Kentucky Democratic Official Now Implicates Progressive Group in McConnell Bugging Story

“Apparently the gentlemen overheard the conversation and decided to record it with a phone or recording device they had in their pocket."

A Kentucky Democratic official is implicating a controversial progressive group in the possible bugging and/or recording of a strategy meeting involving Senate Minority Leader Mitch McConnell where he discussed opposition research of possible challenger Ashley Judd.

WFPL-Louisville reports:

Jacob Conway, who is on the executive committee of the Jefferson County Democratic Party, says that day, Shawn Reilly and Curtis Morrison, who founded and volunteered for Progress Kentucky, respectively, bragged to him about how they recorded the meeting.

Conway says neither the local nor the state Democratic party had any part in the incident.[...]

On Feb. 2, McConnell opened his campaign headquarters in the Watterson Office Park in Louisville and invited trusted GOP activists and select media outlets to an open house.
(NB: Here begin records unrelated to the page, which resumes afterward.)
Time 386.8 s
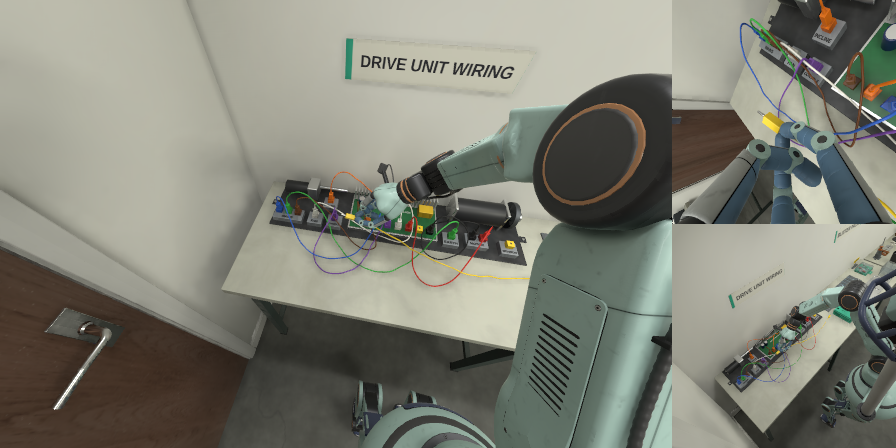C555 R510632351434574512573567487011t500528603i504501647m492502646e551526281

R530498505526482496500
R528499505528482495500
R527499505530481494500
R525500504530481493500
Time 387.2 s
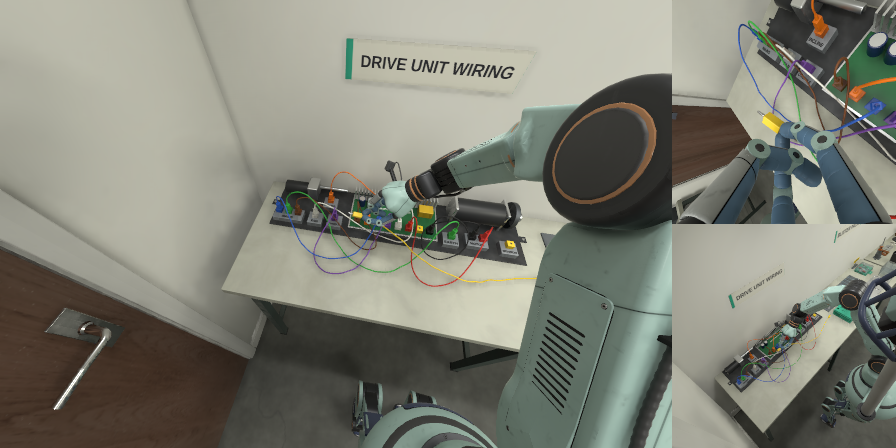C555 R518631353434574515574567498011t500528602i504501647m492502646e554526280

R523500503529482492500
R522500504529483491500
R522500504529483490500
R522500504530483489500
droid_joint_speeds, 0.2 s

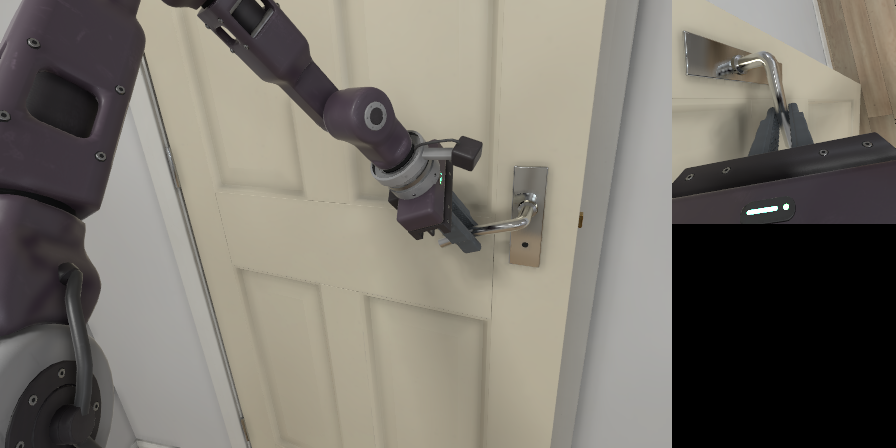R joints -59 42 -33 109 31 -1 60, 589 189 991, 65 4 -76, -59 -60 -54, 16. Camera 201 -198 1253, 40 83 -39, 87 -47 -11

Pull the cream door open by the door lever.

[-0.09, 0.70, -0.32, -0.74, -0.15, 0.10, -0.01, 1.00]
The event lasted roughly two hours. Afterward, McConnell and several campaign advisors held a strategy session in an office meeting room.

Morrison and Reilly did not attend the open house, but they told Conway they arrived later and were able to hear the meeting from the hallway. [...]

“Apparently the gentlemen overheard the conversation and decided to record it with a phone or recording device they had in their pocket. Could've been an iPhone, could've been a Flip camera or something like that,” Conway

The Kentucky-based liberal group Progress Kentucky is no stranger to controversy for its unremitting attacks on Senate Minority Leader Mitch McConnell. Having already been responsible for the racist attack on McConnell's wife, former Labor Secretary Elaine Chao, the group allegedly has decided to try a new tack: Using private statements by McConnell and/or his aides to generate controversy.

McConnell had previously pointed a finger at Progress Kentucky as the organization responsible for the "bug," but had backed off prior to this announcement. Now, it seems McConnell's original suspicion may have been right.

Morrison and Reilly have not themselves spoken to the media on the subject of this bit of eavesdropping. Conway, however, has made a point of clarifying what happened both to WFPL and Fox News, so as to maintain plausible deniability on the part of the Kentucky Democratic party.

McConnell campaign manager Jesse Benton isn't convinced. "They certainly weren't authorized to be there," he explained to Megyn Kelly on Fox. "I think what's even more disturbing are the tactics that the Left is prepared to resort to."